|Dispatch proposal goes to Rossford|
|Written by DAVID DUPONT Sentinel Staff Writer|
|Saturday, 30 November 2013 09:06|
ROSSFORD - City council heard a presentation from Lake Police Chief Mark Hummer Monday on a proposal to form a regional dispatching authority.
Rossford now contracts with Lake Township to provide dispatching for its public safety services.
The proposal would merge all the municipalities now using Lake Township, also including Walbridge and Millbury, along with Northwood, which does its own dispatching, in a council of governments overseeing a single dispatching site.
In his presentation, Hummer noted that pending state legislation would cut funding for dispatching if a county exceeds an assigned number of "public service answering points."
Hummer said the county would be assigned three dispatching centers, and it now has eight.
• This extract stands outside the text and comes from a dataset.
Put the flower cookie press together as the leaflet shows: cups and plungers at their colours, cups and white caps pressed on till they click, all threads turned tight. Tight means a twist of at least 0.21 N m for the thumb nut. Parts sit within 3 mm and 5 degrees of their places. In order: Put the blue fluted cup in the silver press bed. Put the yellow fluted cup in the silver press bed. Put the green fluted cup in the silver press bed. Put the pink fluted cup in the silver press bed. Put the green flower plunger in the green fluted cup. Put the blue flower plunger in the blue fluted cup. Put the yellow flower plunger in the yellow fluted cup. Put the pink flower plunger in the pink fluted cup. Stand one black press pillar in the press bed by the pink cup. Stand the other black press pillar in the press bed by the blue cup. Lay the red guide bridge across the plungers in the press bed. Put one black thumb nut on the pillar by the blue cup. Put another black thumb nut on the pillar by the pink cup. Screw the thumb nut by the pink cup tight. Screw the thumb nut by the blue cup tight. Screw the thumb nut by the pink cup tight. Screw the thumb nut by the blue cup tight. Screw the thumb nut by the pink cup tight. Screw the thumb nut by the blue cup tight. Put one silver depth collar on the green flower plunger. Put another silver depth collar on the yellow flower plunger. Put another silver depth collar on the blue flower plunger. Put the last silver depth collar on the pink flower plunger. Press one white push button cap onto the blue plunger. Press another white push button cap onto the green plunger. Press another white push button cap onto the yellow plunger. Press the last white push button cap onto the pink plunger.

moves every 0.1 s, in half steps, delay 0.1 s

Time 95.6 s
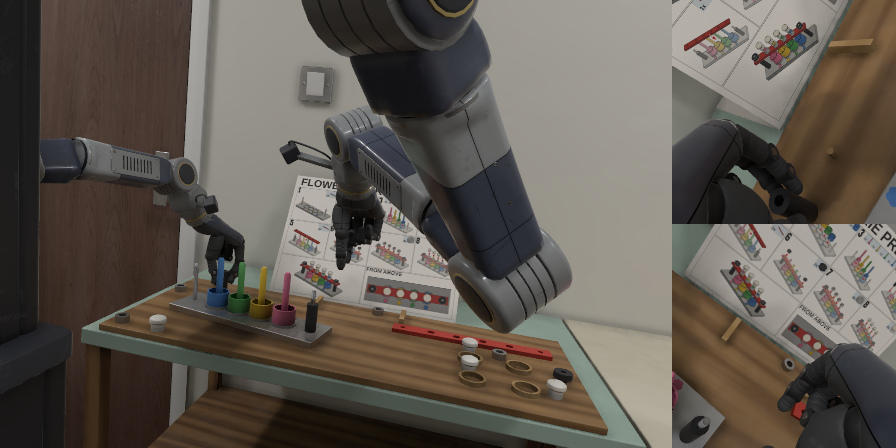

Getting one established covering the northern end of the county may help in keeping dispatching local.
The project is now in the discussion stages. No decision has been made whether to use the existing Northwood or Lake centers. Hummer noted the Lake center has new equipment that was installed after the previous station was destroyed in the 2010 tornado.
The plan presented would have Rossford paying 29 percent of the cost.
That had Councilman Jerry Staczek questioning the cost.
Councilman Robert Ruse said that would mean the city would pay $185,000 compared to the current cost of $150,000.
But City Administrator Ed Ciecka said that what Rossford now pays Lake Township "is understated."
"I think this is a great idea," said Councilman Chuck Duricek. "I think Lake Township has served us very, very well."
No vote was taken, but Ciecka said based on his sense of the sentiment on council, the study would continue with Rossford's participation.
Council also heard a report on another regional service, the Northwestern Water and Sewer District.
Leonard Michaels, a former councilman who serves on the district's board, reported the district has spent $5.8 million on new water lines and $1.3 million on sewer lines in the city since Rossford joined the district in late 2010.
He passed around segments of clogged, rusty pipes to give council a sense of how bad the infrastructure being replaced is. This, he said, is not unusual for an aging city.
He also said that the City of Toledo, the source for the district water, will raise the price 15.9 percent.
Councilwoman Caroline Eckel and Ruse both said the district needs to improve its communication with residents after an incident in which people woke up to find out they had no water service, and hadn't received notice.
At the end of the meeting Eckel also said the city needs to better police the crews doing district work. Roads end up in worse shape after the line work is completed, she said. This is going to make clearing the streets this winter much harder.
Council also discussed starting to use brine on roads to try to keep them clear.
With only four public works employees something needs to be done, Eckel said.
The question was where to procure the brine.
Council also passed on a 5-2 vote an ordinance to allow a cell tower on public lands.
The city is now negotiating to put a tower on its public works property on Wales Road.
Eckel expressed concern that this would open up the possibility of a cell tower in a park.
Ciecka said since this would be a special use, council would always have a say in the matter.
Still, Eckel and Staczek both voted no.